Much more helpful are small words that appear more frequently, even if they are not particularly striking. You may notice that the perpetrator of a crime had red hair or was particularly tall. But lots of people fit both descriptions. The many ridges on your fingertips - ordinary, but in an arrangement unique to you - provide a far surer method of attribution.
Writings are not exactly like fingerprints; people produce many more than ten in a lifetime, and vary their style for many number of reasons - including attempting to disguise their authorship. (It is rumoured that when Trump staffers speak off the record to the press, they insert colleagues’ signature phrases to throw sleuths off the trail.) But the two are similar in that trivial features, in aggregate, provide a clue to their ownership.
Take the Federalist Papers, written pseudonymously by John Jay, Alexander Hamilton and James Madison to support the ratification of American constitution in the 1780s. Of 85 essays, 12 were later claimed by both Hamilton and Madison. Historians looked for reflections of their politics in the documents, but reached no consensus. Then in the 1960s two statisticians noticed that Hamilton, in his known writings, used “while”, never “whilst”. Madison was a “whilst” man. Madison wrote “on”, rarely “upon”; Hamilton used both. With these and a few other common words they created a statistical model, and tested it against a separate set of papers known to be written by one or the other. It worked perfectly. They then tested the disputed papers against their model - and all turned out to be Madison’s. What had eluded the historians was proved by the mathematicians.
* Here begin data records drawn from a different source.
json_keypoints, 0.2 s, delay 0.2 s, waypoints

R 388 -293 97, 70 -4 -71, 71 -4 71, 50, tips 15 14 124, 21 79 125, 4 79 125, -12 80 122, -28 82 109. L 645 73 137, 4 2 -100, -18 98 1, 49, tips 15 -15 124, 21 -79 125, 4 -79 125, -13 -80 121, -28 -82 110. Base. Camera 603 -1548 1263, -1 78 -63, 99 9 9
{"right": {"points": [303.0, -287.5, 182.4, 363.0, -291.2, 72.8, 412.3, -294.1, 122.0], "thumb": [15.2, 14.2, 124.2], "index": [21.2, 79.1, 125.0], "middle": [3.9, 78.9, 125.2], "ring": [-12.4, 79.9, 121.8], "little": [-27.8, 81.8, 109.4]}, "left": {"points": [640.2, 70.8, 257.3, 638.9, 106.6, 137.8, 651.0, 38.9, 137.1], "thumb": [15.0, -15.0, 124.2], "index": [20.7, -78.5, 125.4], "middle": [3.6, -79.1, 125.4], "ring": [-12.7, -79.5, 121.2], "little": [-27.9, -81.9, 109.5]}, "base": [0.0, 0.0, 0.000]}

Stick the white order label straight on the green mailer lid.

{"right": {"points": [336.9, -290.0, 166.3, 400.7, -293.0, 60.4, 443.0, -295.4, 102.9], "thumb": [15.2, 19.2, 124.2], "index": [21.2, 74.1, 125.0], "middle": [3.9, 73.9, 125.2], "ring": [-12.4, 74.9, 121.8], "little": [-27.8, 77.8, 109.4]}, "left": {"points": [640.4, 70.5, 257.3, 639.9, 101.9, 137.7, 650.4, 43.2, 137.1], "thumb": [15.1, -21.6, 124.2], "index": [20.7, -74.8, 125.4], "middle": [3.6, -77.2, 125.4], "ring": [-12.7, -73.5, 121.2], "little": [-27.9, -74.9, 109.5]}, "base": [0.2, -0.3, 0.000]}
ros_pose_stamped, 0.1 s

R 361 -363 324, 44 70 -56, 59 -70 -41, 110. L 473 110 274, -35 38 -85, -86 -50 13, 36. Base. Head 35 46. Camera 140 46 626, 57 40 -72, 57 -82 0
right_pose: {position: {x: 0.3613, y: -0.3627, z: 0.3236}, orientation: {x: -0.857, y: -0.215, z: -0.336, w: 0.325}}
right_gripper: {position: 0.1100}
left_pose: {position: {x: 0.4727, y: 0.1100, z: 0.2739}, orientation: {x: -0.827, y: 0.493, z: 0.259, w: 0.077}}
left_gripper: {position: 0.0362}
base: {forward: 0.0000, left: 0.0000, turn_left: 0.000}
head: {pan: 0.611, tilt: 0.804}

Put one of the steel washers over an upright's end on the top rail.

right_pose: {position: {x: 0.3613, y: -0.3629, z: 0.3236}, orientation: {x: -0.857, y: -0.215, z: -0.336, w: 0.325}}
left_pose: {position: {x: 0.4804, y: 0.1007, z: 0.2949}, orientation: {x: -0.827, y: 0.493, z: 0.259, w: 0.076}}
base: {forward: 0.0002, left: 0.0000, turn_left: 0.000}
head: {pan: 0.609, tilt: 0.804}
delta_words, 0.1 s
Today, it is known that a piece of writing can supply hints of the probable sex of the author, along with their level of education, regional background and other qualities. Men go in for certain words? more than women - and not just stereotypical ones(“football”) but common ones like “a”,“this” and “these”. Ben Blatt’s recent book “Nabokov’s Favourite word is Mauve” is a delightful introduction to this? science of style.
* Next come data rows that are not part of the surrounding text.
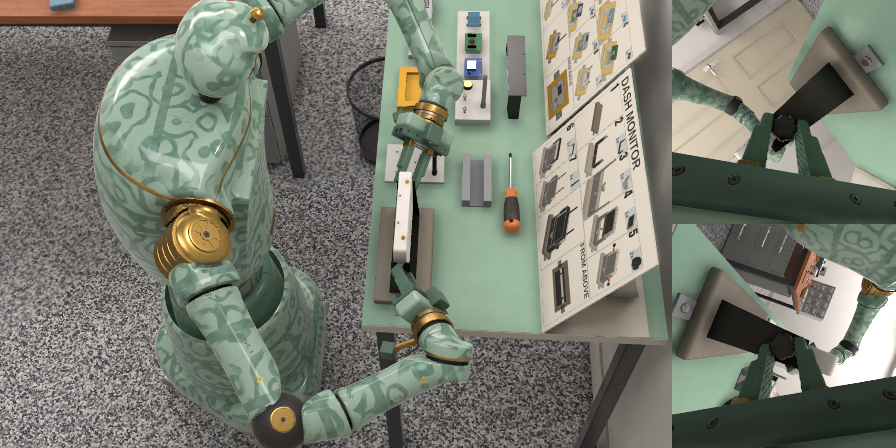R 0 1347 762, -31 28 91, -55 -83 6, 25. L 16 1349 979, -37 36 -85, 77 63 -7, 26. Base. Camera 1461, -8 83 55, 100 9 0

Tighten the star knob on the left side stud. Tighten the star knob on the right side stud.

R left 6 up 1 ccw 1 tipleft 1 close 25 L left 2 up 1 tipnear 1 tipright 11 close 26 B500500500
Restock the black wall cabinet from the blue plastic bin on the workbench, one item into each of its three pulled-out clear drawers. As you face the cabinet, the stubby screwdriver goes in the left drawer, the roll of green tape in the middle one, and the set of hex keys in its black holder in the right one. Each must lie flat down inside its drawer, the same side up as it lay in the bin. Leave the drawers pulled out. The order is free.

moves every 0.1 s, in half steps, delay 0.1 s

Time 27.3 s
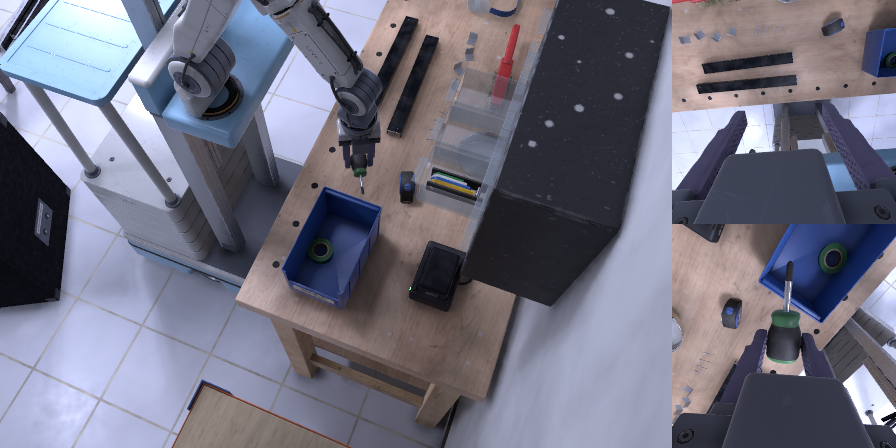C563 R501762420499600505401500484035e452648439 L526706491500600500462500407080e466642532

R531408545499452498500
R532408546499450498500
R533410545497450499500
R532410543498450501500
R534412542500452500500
Nailing the “lodestar” author this way is possible - but unlikely. There are not two candidates, but many, and probably not enough written evidence to develop linguistic fingerprints for some of them. Hamilton and Madison wrote a lot; today most politicians’ “writing” is actually done by aides. The guessing-game will remain just that.
Finding out that your lexical fingerprint is found in pronouns and prepositions may feel a bit like discovering that your genetic blueprint is just a series of four chemical bases. But the way in which humankind’s soulful nature arises from soulless components is itself a quiet miracle. If you hadn't used your quota already, you might even call it fascinating.